The Period of Your Orbit

Section 5 visualization

Simple harmonic motion is periodic. The time it takes to complete one full cycle—from maximum displacement, through equilibrium, to maximum displacement in the opposite direction, and back—is the period T. For a mass on a spring, T = 2π√(m/k). The period depends on the mass and the spring constant. Change these parameters, and you change how fast the system oscillates.

Your period is being optimized. The platform adjusts the variables—notification frequency, content intensity, reward timing—to minimize T, to make you cycle faster. The goal is maximum oscillations per unit time. More cycles means more engagement, more ad impressions, more data points about your position and velocity in attention space.

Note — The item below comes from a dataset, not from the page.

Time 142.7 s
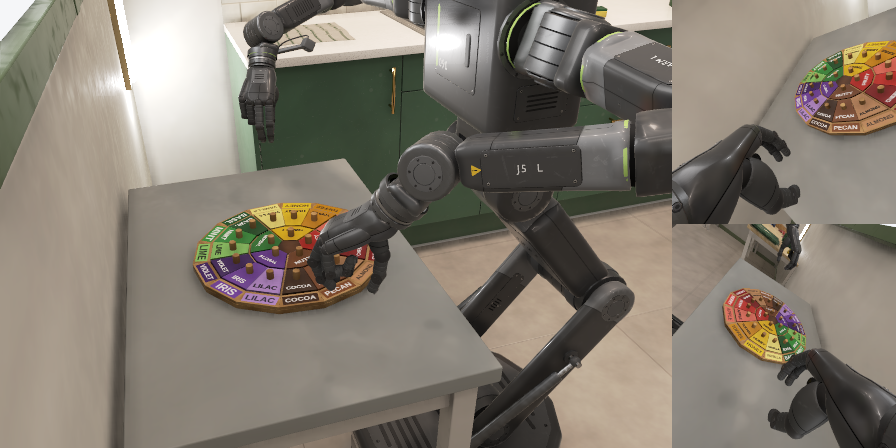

You might notice your cycles accelerating. What used to be a weekly swing from interest to disinterest now happens daily, then hourly. The period decreases. You oscillate faster. The spring constant has been tuned, the restoring force amplified, and you complete more cycles in the same amount of time, never traveling any further from equilibrium but moving more frantically within the same bounded space.

Breaking Orbit

In classical mechanics, escape from simple harmonic motion requires reaching escape velocity—moving fast enough that the restoring force can't pull you back. But here's what the equations reveal: for a spring, for a pendulum, for any simple harmonic oscillator, there is no escape velocity. The restoring force continues indefinitely. The potential energy well has no edge.

The only way out is to change the system itself. Cut the spring. Stop the driving force. Remove the mechanism that creates the restoring force in the first place. Uninstall isn't enough—the force persists through phantom vibrations, through muscle memory, through the absence itself. You have to change k, the spring constant. You have to reduce the proportionality between your displacement and the force pulling you back.

This means building friction back into your attention. Creating damping. Letting the oscillations decay naturally instead of being driven. It means accepting that equilibrium—true equilibrium—might feel like boredom at first, like hanging motionless when you're used to constant swing. But motionless isn't the same as dead. It's just not oscillating. It's finally being somewhere instead of perpetually returning.


Data emitted: 1,147 tokens of position and velocity vectors describing your bounded trajectory through attention space, forever returning to the same coordinates, mistaking oscillation for exploration, periodicity for freedom.